Ему было тяжело вспоминать, Марлен это видела. Но вспоминал, пытался объяснить собственные чувства.
— Датчики показывали, что ты умерла несколько минут назад. Какой вывод я сделал? Что тебя убили, узнав о нападении на станцию. Убили по моей вине, потому что я не прислушался к суке-Вире.
Марлен не могла поверить собственным ушам.
— Я не понимаю, как…
— Очень просто, — Доган допил вино, и потянулся рукой за добавкой. — Она меня развела. Это потом оказалось, что это была не ты, а очень качественный муляж. Это стало понятно при первом же медицинском осмотре, но тогда, на станции, даже врача рядом не было. И я, Марлен, оплакивал твою смерть и представлял, как тебя убивают в наказание за мою уверенность в собственной непобедимости.
Вторая бутылка вина была окончательно оприходована, по комнате разносился легкий фруктово-цветочный запах.

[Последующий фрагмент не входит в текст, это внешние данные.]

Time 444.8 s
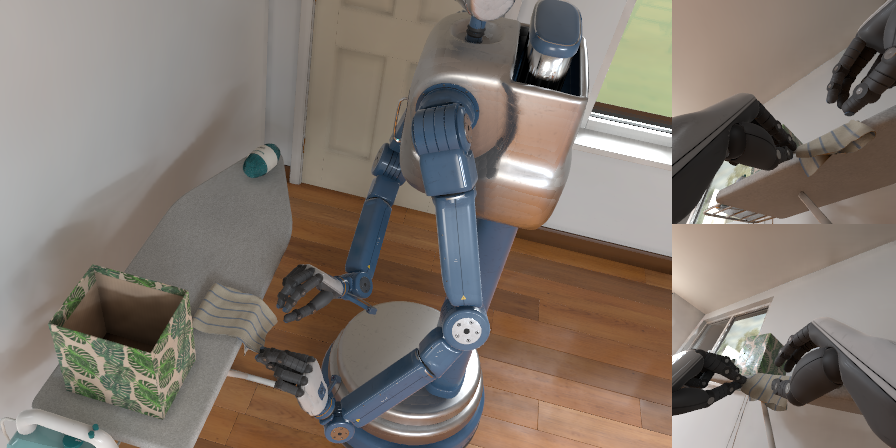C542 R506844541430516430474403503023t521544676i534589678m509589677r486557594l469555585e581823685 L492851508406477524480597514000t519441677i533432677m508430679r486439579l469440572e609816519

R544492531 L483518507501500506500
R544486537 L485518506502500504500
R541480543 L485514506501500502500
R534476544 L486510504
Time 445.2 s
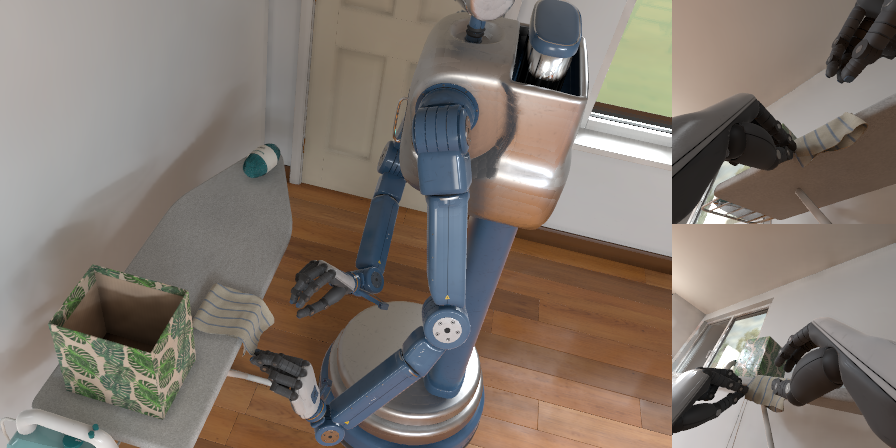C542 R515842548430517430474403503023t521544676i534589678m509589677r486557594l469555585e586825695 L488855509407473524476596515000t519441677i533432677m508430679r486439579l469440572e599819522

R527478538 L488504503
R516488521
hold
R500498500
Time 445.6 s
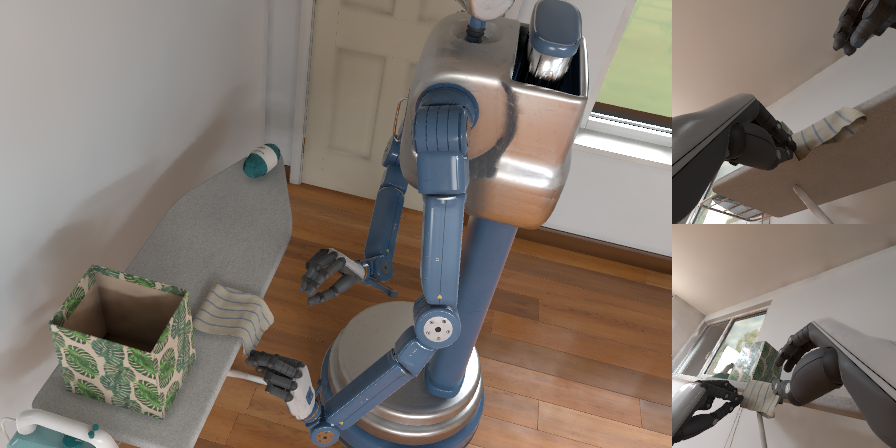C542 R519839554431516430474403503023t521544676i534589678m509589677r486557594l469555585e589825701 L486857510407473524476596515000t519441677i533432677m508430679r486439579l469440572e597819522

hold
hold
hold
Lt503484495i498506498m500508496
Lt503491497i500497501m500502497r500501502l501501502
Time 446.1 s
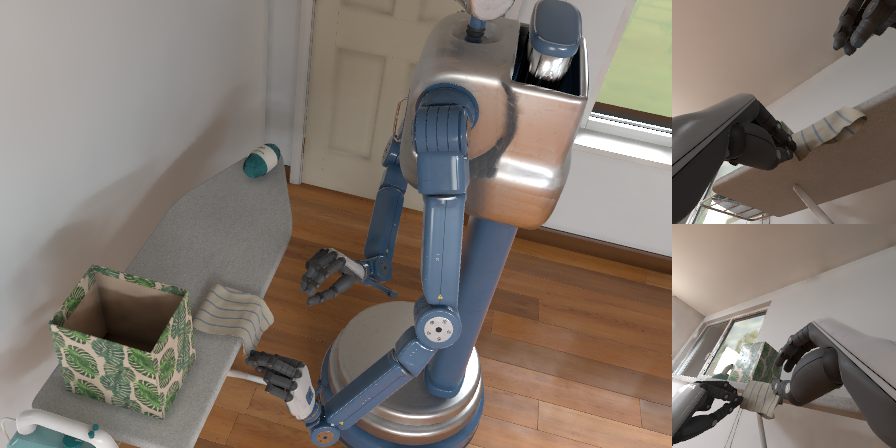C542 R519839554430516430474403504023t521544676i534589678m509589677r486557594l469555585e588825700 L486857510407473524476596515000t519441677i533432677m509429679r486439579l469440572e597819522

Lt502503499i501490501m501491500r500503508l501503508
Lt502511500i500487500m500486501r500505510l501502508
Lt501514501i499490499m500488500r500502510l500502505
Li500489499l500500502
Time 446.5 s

— Еще? — поинтересовался Доган.
Марлен кивнула. Доган встал, подошёл к столу, распечатал вторую бутылку, и вернулся обратно к своей лисе.
«Этот мужчина красив, силен, умер, и он твой», внезапно прошептал голос внутри лисицы, заставив ту испытывать смущение. Но Доган был лишком поглощен собственными чувствами, чтобы заметить это самое смущение.
— Зато какое это было облегчение, узнать, что ты жива. Ты даже не понимаешь, какое… В тот момент я очень четко осознал некогда весьма туманные для меня вещи. Более того — осознал то, что, как мне казалось, было очевидно.
— Например?
— Например, что я испытаю к тебе физическое желание, но это — не основа моих чувств, не их фундамент. Ты, наверное, не знаешь, но влечение между ящеррами… до сих пор не могу привыкнуть к названию нашего вида на вашем языке… это влечение — она не возникает между людьми, подходящими друг другу только по физиологичным причинам. Все ящерры знают, влечение — это сигнал, что рядом женщина, которое наиболее подходит по ВСЕМ параметрам: родит здоровых детей, станет другом, собеседницей, будет уметь уважать и вызывать уважение. Бывают пары, где женщина бездетна, но она так люба мужчине, так сумела укорениться в его сердце, что для него всё остальное уже просто неважно, настолько он счастлив с той женщиной. И ты, Марлен… из-за того, что ты земная, я долго отрицал, насколько ты мне подходишь.
Его признание заставило ее испытать очень юношеское, болезненно-сладкое смущение. Доган отставил бокал на столик, и пододвинулся ближе к своей растерянной лисице.
— Ты восхищена гонками, так же, как и я. Испытываешь ту же эйфорию, что и я, садясь за руль. Я всегда знал об этом, потому-то, когда пытался тебя впечатлить… да-да, Марлен, я уже тогда пытался, когда повез тебя на Арену. Я похвастаться хотел, показать, как у нас много общего. Но не только это. У нас схожие способы мышления… поверь, это действительно так. Если оба пойдем друг другу навстречу — ты это тоже поймешь.
— Доган, — выдохнула лиса. — Я не могу полюбить тебя по команде… Да хоть убей — не могу.
— Я и не прошу, и уж тем более не буду тебе вредить. Я всего лишь прошу дать мне шанс показать, какой я. Разреши мне… ухаживать за тобой.
— Ухаживать? — растерянно повторила лисица. — Я не понимаю…
— Я хочу тебя, лисица, но торопить не буду. Не хочешь со мной в постель — не надо. Просто согласись проводить со мной время.
— Но… общая спальня.
— Просто лежи рядом, привыкай ко мне понемногу, я себя не позволю ничего, чего бы тебе не хотелось. Никто не будет от тебя ничего требовать. Просто дай мне шанс… попытаться. Я буду пытаться получить твое согласие на встречу, на поцелуй, на что угодно…Ты будешь решать, как буду развиваться наши — твои и мои — отношение.
В комнате повисла тишина. И камин, и красивый ящерр, и приятное вино, и необычное признание, их весь разговор — всё это сделало этот вечер таким необычным. Приятным. Забылась Штольня, ЙЕГО-Центр, был лишь мужчина, который учился открывать для неё свое сердце.
— Хорошо, — сказала лисица, всматриваясь в красивые ящерриные глаза. — Я дам тебе этот шанс.